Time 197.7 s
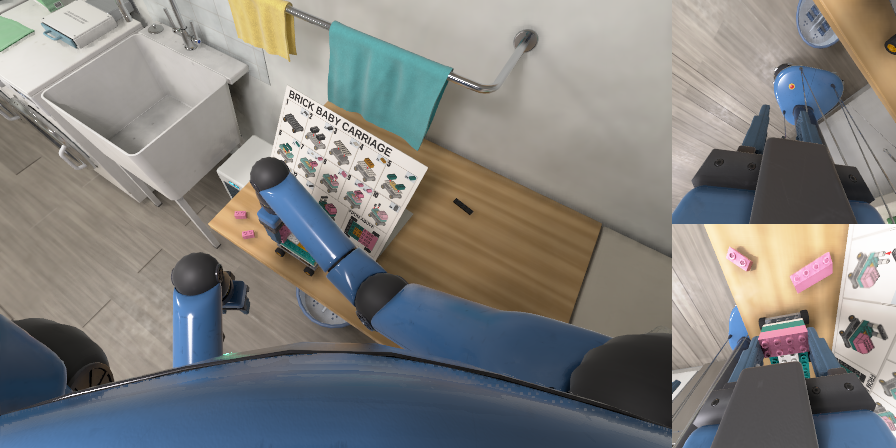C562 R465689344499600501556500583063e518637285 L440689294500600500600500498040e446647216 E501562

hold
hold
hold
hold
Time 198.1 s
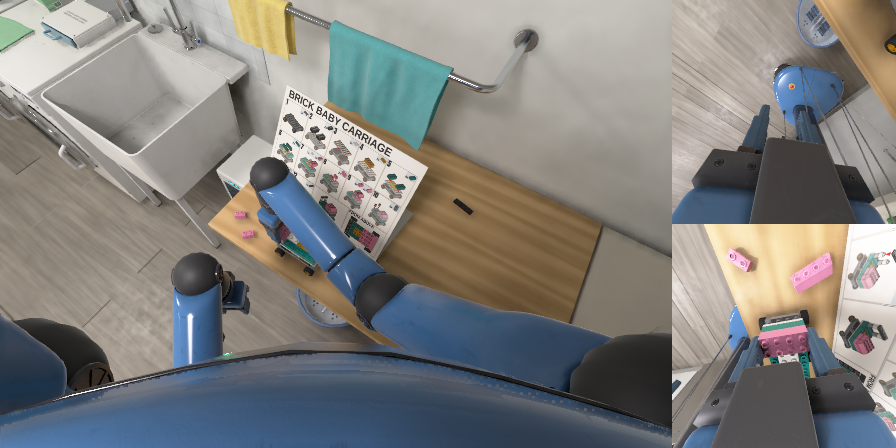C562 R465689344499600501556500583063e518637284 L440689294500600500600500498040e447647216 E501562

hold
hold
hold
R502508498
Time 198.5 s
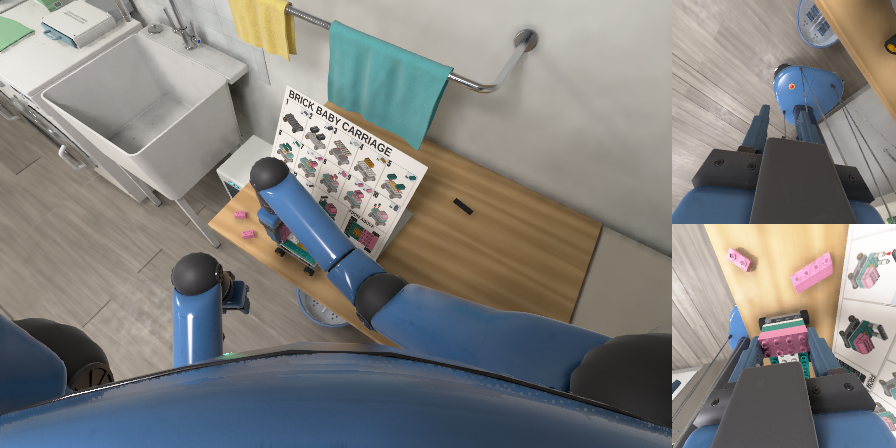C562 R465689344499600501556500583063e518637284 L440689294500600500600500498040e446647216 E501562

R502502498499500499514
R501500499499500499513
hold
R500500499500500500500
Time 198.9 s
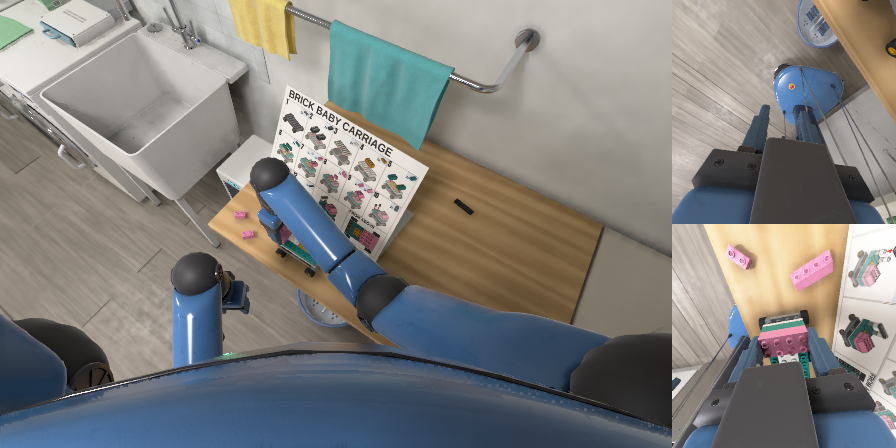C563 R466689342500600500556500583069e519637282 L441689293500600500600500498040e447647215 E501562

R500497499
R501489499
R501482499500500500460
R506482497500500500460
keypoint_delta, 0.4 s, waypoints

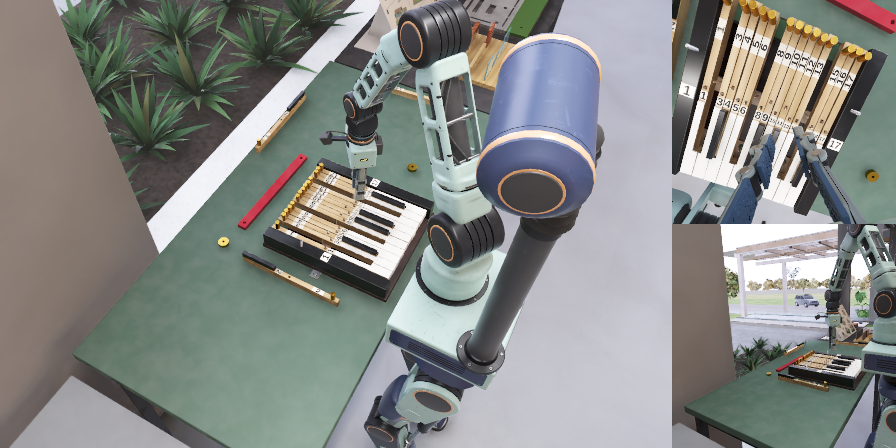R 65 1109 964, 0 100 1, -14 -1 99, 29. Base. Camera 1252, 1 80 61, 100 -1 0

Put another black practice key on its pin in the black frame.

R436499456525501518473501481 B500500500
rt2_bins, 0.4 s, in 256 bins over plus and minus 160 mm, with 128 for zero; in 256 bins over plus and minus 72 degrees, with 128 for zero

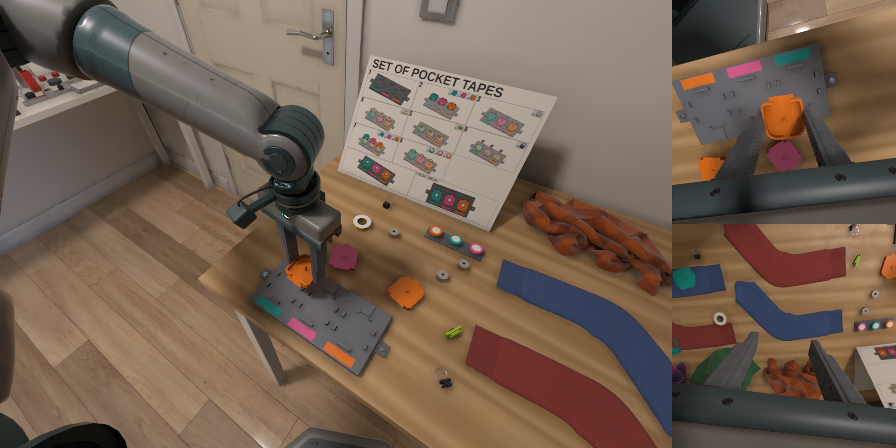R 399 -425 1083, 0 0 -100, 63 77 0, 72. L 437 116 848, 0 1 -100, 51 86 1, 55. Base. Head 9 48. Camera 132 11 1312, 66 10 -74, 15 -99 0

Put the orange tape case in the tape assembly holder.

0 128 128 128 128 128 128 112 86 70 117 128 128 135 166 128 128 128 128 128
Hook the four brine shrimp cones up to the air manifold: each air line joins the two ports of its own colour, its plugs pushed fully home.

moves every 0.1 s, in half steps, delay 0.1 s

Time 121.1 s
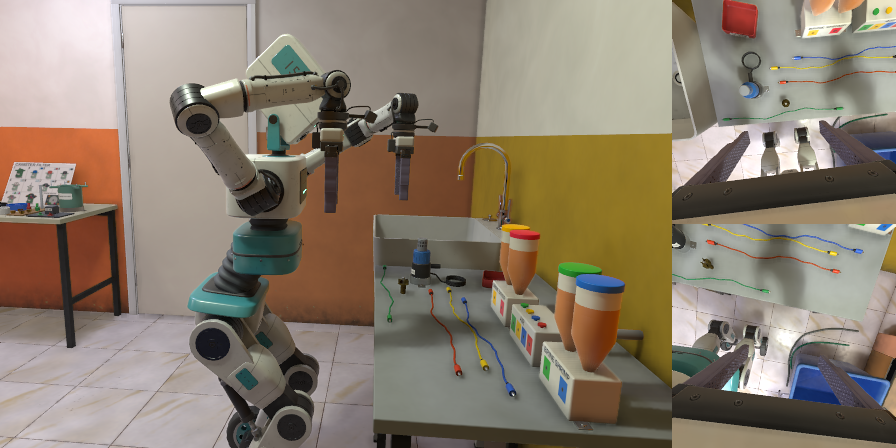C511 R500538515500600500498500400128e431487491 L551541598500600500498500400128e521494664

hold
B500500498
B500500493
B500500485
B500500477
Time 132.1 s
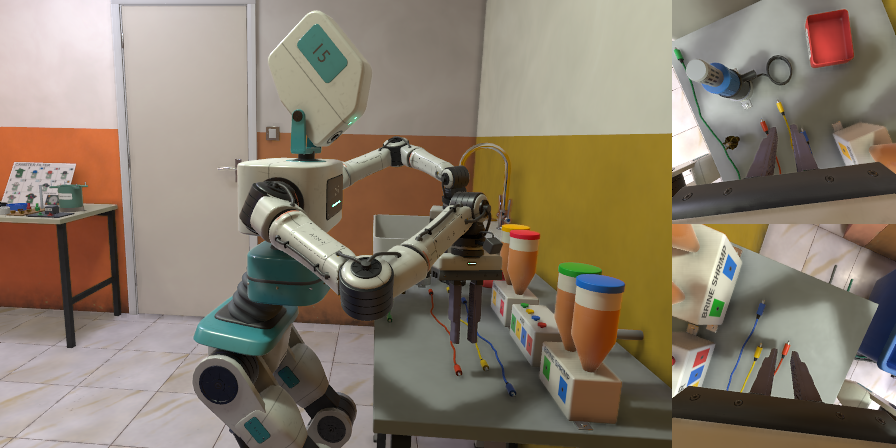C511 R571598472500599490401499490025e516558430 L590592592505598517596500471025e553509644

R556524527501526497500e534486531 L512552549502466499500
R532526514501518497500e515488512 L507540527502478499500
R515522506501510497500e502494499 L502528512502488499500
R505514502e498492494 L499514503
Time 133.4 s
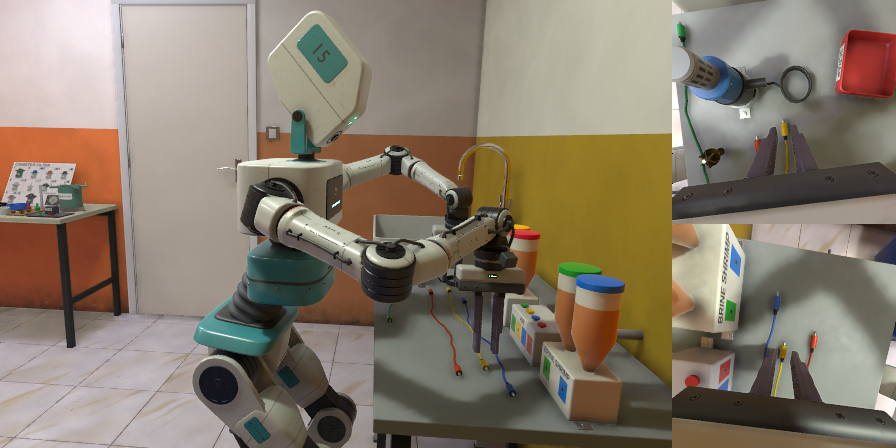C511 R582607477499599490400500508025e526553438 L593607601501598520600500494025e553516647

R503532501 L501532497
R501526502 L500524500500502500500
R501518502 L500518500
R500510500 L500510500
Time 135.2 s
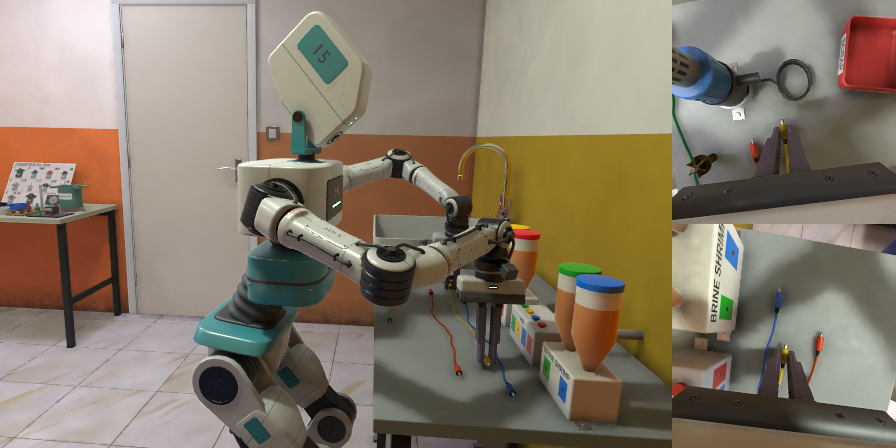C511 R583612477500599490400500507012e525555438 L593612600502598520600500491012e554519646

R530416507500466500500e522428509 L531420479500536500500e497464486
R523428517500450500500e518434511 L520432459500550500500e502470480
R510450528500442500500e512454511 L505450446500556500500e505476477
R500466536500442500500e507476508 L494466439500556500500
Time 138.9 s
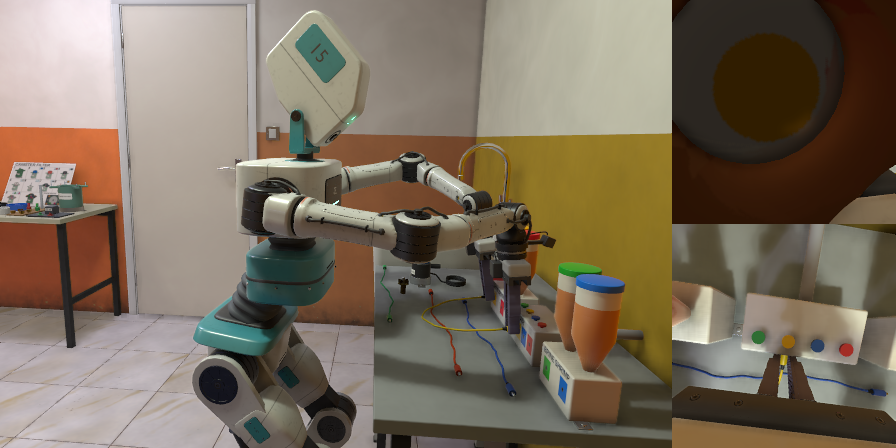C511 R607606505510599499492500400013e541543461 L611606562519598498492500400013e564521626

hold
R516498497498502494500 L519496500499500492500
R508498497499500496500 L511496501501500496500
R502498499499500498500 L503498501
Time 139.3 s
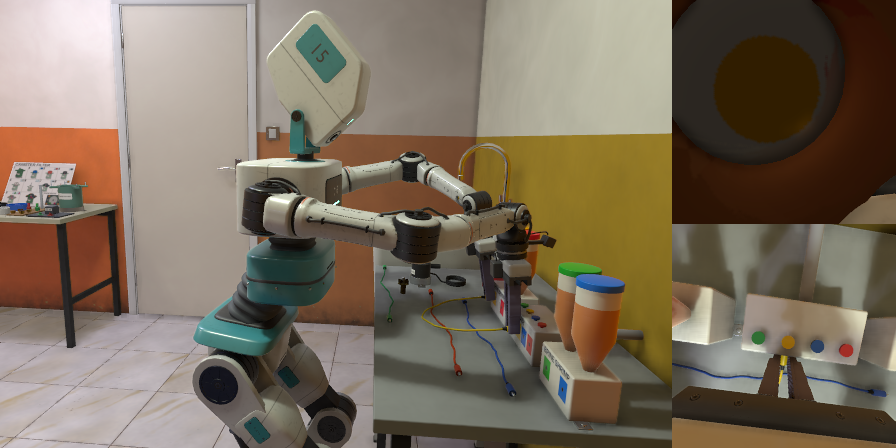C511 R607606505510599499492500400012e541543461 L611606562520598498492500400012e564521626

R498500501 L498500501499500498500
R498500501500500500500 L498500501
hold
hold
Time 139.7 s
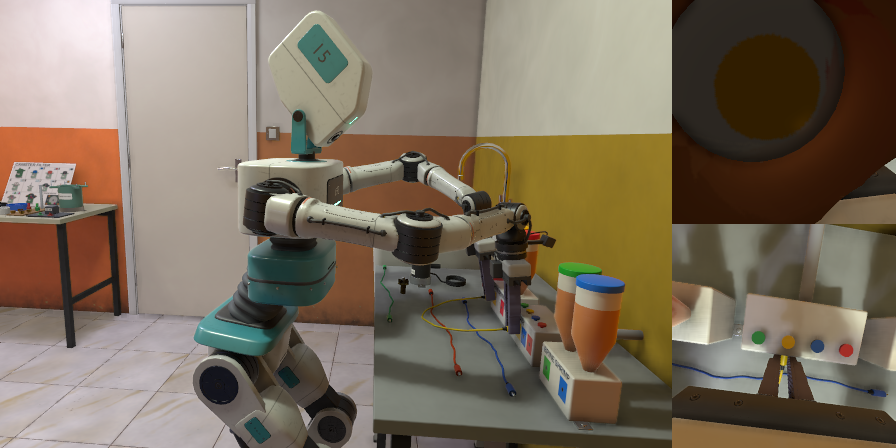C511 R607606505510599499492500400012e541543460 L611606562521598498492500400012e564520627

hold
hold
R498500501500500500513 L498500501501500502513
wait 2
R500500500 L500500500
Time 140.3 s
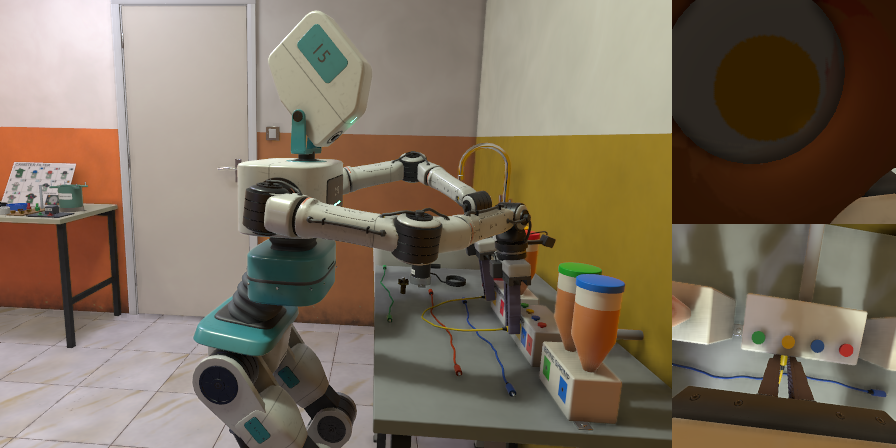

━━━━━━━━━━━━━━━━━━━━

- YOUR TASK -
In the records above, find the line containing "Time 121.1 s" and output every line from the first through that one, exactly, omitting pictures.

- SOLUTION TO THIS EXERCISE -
Time 197.7 s
C562 R465689344499600501556500583063e518637285 L440689294500600500600500498040e446647216 E501562

hold
hold
hold
hold
Time 198.1 s
C562 R465689344499600501556500583063e518637284 L440689294500600500600500498040e447647216 E501562

hold
hold
hold
R502508498
Time 198.5 s
C562 R465689344499600501556500583063e518637284 L440689294500600500600500498040e446647216 E501562

R502502498499500499514
R501500499499500499513
hold
R500500499500500500500
Time 198.9 s
C563 R466689342500600500556500583069e519637282 L441689293500600500600500498040e447647215 E501562

R500497499
R501489499
R501482499500500500460
R506482497500500500460
keypoint_delta, 0.4 s, waypoints

R 65 1109 964, 0 100 1, -14 -1 99, 29. Base. Camera 1252, 1 80 61, 100 -1 0

Put another black practice key on its pin in the black frame.

R436499456525501518473501481 B500500500
rt2_bins, 0.4 s, in 256 bins over plus and minus 160 mm, with 128 for zero; in 256 bins over plus and minus 72 degrees, with 128 for zero

R 399 -425 1083, 0 0 -100, 63 77 0, 72. L 437 116 848, 0 1 -100, 51 86 1, 55. Base. Head 9 48. Camera 132 11 1312, 66 10 -74, 15 -99 0

Put the orange tape case in the tape assembly holder.

0 128 128 128 128 128 128 112 86 70 117 128 128 135 166 128 128 128 128 128
Hook the four brine shrimp cones up to the air manifold: each air line joins the two ports of its own colour, its plugs pushed fully home.

moves every 0.1 s, in half steps, delay 0.1 s

Time 121.1 s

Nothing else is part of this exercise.